I am following a solution to classify $G/H$, $G=\mathbb{Z}\times\mathbb{Z}\times\mathbb{Z}$, $H=\langle (1,1,2)\rangle$, according to the theorem of finitely generated abelian groups. This is my first course in abstract algebra and I am at the chapter of factor groups.
It claims that all the cosets of $G/H$ are $(m,n,0)+H$ and $(m,n,1)+H$. The way I showed they are all the cosets is:
If $c$ is even: $(a, b, c) - c/2(1, 1, 2) = (a-c/2, b-c/2, 0)$ of the form $(m,n,0)$.
If $c$ is odd: $(a, b, c) - (c-1)/2(1,1,2)=(a-(c-1)/2,b-(c-1)/2,1)$ of the form $(m,n,1)$.
where $(1,1,2)\in H$.
- Is this correct? Why do I show they are all cosets in this way? How do I come up with $(m,n,0)$ and $(m,n,1)$?
To show these two cosets are different, I computed: $(m,n,1)-(m,n,0)=(0,0,1)$ which is not in $H$, knowing that $ab^{-1}\in H$ if and only if $a\in bH$.
The solution finally says that $\mathbb{Z}^{2}$ is included in $G/H$, but I don't understand why this is the case. The elements of these two sets are different.
EDIT: I don't know why my question was marked as duplicate to... my other question? These are two very different questions with two different methods. If these two are the same then no other $\mathbb{Z}^3/H$ question will be allowed in this site?
First of all, I recommend that you forget about cosets. Quotient groups are not really about cosets. When you encounter a quotient group, the following definition* is very useful.
Very much related to this definition is the fundamental theorem on homomorphisms, or equivalently, the universal property of quotient groups. Cosets provide a possible construction of quotient groups (there are others as well), but in practice the mentioned definition is much more useful. Computer scientists would call cosets an implementation detail.

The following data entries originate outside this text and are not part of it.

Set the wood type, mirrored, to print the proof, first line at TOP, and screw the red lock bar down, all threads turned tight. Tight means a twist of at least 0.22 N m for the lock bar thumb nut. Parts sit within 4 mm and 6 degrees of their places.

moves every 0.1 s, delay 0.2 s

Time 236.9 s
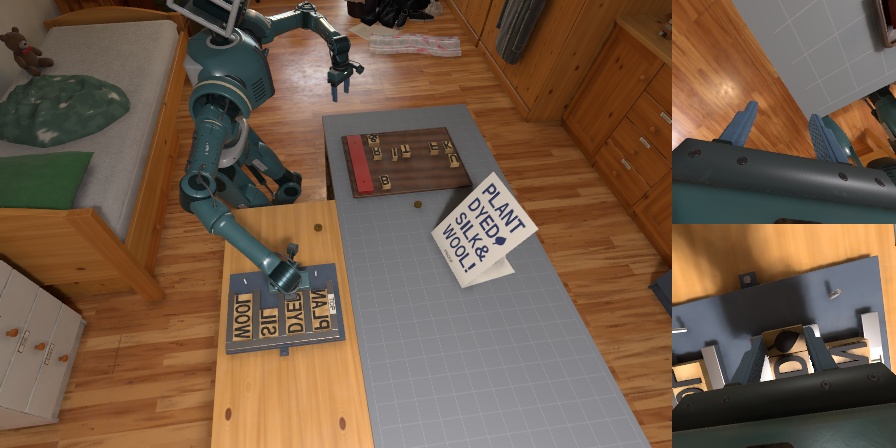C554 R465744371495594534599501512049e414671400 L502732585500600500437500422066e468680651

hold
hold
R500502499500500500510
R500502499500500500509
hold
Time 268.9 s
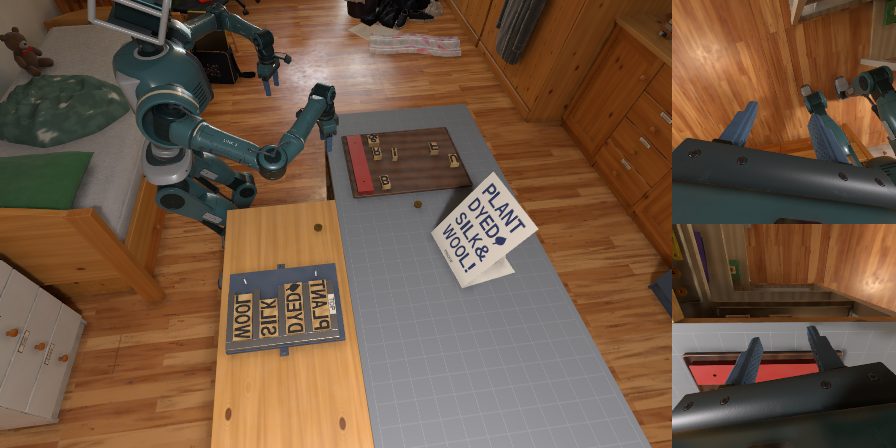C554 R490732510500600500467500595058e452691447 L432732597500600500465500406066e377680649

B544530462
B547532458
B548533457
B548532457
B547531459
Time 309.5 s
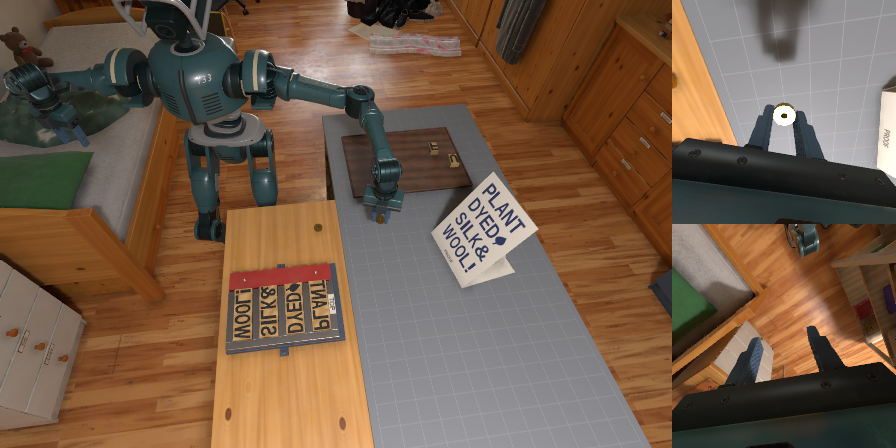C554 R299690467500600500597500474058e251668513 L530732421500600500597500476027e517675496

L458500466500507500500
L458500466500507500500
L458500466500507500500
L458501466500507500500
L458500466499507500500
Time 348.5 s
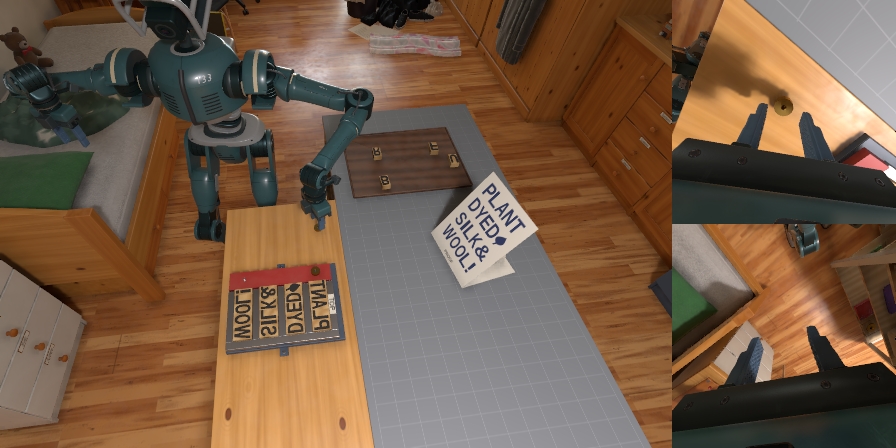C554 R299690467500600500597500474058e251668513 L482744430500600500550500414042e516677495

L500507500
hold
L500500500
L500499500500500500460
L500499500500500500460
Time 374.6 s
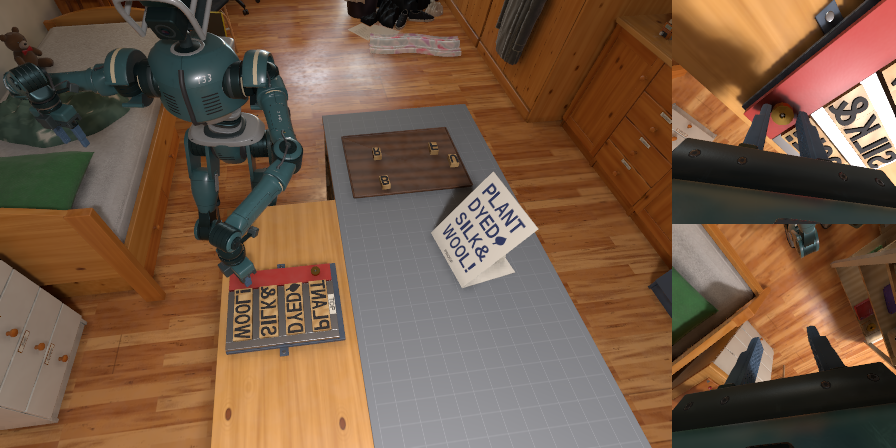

*Strictly speaking, this does not specify $G/N$ in a unique way (with the traditional meaning of that word), but any two quotient groups, defined that way, will be canonically isomorphic to each other. And that's enough (for structural mathematics). This also justifies taking this, what many just call a characterization, as a definition.
So when you want to determine a quotient group $G/N$, the only thing you gotta do is to find a group $Q$ with a surjective homomorphism $G \to Q$ with kernel $N$. Then $Q$ will be one model of $G/N$.
Let us consider the example $\mathbb{Z}^3 / (0 \times 0 \times \mathbb{Z})$. We need to find a surjective homomorphism $\mathbb{Z}^3 \to {???}$ with kernel $0 \times 0 \times \mathbb{Z}$. Well, the homomorphism $\mathbb{Z}^3 \to \mathbb{Z}^2$, $(a,b,c) \mapsto (a,b)$ is clearly surjective and has kernel $0 \times 0 \times \mathbb{Z}$. Hence, the quotient group is realized by $\mathbb{Z}^2$.
Next, we have the following basic result (which follows immediately from the fundamental theorem on homomorphisms): If $f : G \to G'$ is an isomorphism of groups, $H \subseteq G$ is a normal subgroup, $H' := f(H)$, then there is a unique isomorphism $\overline{f} : G/H \to G'/H'$ which is characterized by $\overline{f}([g]) = [f(g)]$, where I denote the canonical projection $G \to G/H$ by $g \mapsto [g]$.
There is an isomorphism $f : \mathbb{Z}^3 \to \mathbb{Z}^3$ that maps $\langle (1,1,2) \rangle$ onto $0 \times 0 \times \mathbb{Z}$, namely $(a,b,c) \mapsto (b-a,c-2a,a)$. It is clearly a homomorphism with that property, and it is an isomorphism since you can define an inverse: $(u,v,w) \mapsto (w,u+w,v+2w)$.
The basic result hence implies $$\mathbb{Z}^3 / \langle (1,1,2) \rangle \cong \mathbb{Z}^3 / (0 \times 0 \times \mathbb{Z}) \cong \mathbb{Z}^2.$$
By the way, we can generalize the result: If $(a_1,\dotsc,a_n) \in \mathbb{Z}^n$ is arbitrary, then $\mathbb{Z}^n / \langle (a_1,\dotsc,a_n) \rangle \cong \mathbb{Z}^{n-1} ~ \oplus ~ \mathbb{Z}/\mathrm{gcd}(a_1,\dotsc,a_n)$.